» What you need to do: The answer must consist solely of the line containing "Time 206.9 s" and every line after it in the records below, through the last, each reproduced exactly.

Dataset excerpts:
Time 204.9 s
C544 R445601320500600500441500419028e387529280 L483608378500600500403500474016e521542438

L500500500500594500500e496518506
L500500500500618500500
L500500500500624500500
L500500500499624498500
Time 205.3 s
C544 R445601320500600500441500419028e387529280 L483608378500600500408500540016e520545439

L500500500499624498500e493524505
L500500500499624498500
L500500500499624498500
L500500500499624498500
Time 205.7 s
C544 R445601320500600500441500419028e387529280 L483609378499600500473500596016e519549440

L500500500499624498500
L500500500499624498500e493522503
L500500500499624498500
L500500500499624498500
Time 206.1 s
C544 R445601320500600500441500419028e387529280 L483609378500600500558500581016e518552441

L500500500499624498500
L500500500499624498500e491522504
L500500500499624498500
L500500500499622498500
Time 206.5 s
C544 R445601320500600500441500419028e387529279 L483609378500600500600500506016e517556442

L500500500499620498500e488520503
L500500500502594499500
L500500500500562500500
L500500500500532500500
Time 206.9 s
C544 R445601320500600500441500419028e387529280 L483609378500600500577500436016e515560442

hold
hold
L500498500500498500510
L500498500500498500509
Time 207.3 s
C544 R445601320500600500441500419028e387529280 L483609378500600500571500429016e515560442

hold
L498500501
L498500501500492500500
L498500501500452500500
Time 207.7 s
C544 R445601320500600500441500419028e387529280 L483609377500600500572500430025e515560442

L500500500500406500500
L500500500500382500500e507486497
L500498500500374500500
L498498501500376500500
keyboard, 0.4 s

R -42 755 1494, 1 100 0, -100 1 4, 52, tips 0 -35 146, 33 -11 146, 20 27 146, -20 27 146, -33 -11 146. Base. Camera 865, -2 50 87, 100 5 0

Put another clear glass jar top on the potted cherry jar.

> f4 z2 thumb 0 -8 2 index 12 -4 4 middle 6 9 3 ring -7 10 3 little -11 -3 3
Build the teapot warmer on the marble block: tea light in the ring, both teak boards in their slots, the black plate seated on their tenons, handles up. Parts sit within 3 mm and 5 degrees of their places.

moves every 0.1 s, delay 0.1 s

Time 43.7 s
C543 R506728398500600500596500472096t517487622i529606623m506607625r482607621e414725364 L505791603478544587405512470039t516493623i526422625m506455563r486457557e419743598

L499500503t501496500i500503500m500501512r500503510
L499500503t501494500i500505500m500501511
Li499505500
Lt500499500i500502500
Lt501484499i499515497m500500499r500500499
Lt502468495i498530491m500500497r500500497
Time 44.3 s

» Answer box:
Time 206.9 s
C544 R445601320500600500441500419028e387529280 L483609378500600500577500436016e515560442

hold
hold
L500498500500498500510
L500498500500498500509
Time 207.3 s
C544 R445601320500600500441500419028e387529280 L483609378500600500571500429016e515560442

hold
L498500501
L498500501500492500500
L498500501500452500500
Time 207.7 s
C544 R445601320500600500441500419028e387529280 L483609377500600500572500430025e515560442

L500500500500406500500
L500500500500382500500e507486497
L500498500500374500500
L498498501500376500500
keyboard, 0.4 s

R -42 755 1494, 1 100 0, -100 1 4, 52, tips 0 -35 146, 33 -11 146, 20 27 146, -20 27 146, -33 -11 146. Base. Camera 865, -2 50 87, 100 5 0

Put another clear glass jar top on the potted cherry jar.

> f4 z2 thumb 0 -8 2 index 12 -4 4 middle 6 9 3 ring -7 10 3 little -11 -3 3
Build the teapot warmer on the marble block: tea light in the ring, both teak boards in their slots, the black plate seated on their tenons, handles up. Parts sit within 3 mm and 5 degrees of their places.

moves every 0.1 s, delay 0.1 s

Time 43.7 s
C543 R506728398500600500596500472096t517487622i529606623m506607625r482607621e414725364 L505791603478544587405512470039t516493623i526422625m506455563r486457557e419743598

L499500503t501496500i500503500m500501512r500503510
L499500503t501494500i500505500m500501511
Li499505500
Lt500499500i500502500
Lt501484499i499515497m500500499r500500499
Lt502468495i498530491m500500497r500500497
Time 44.3 s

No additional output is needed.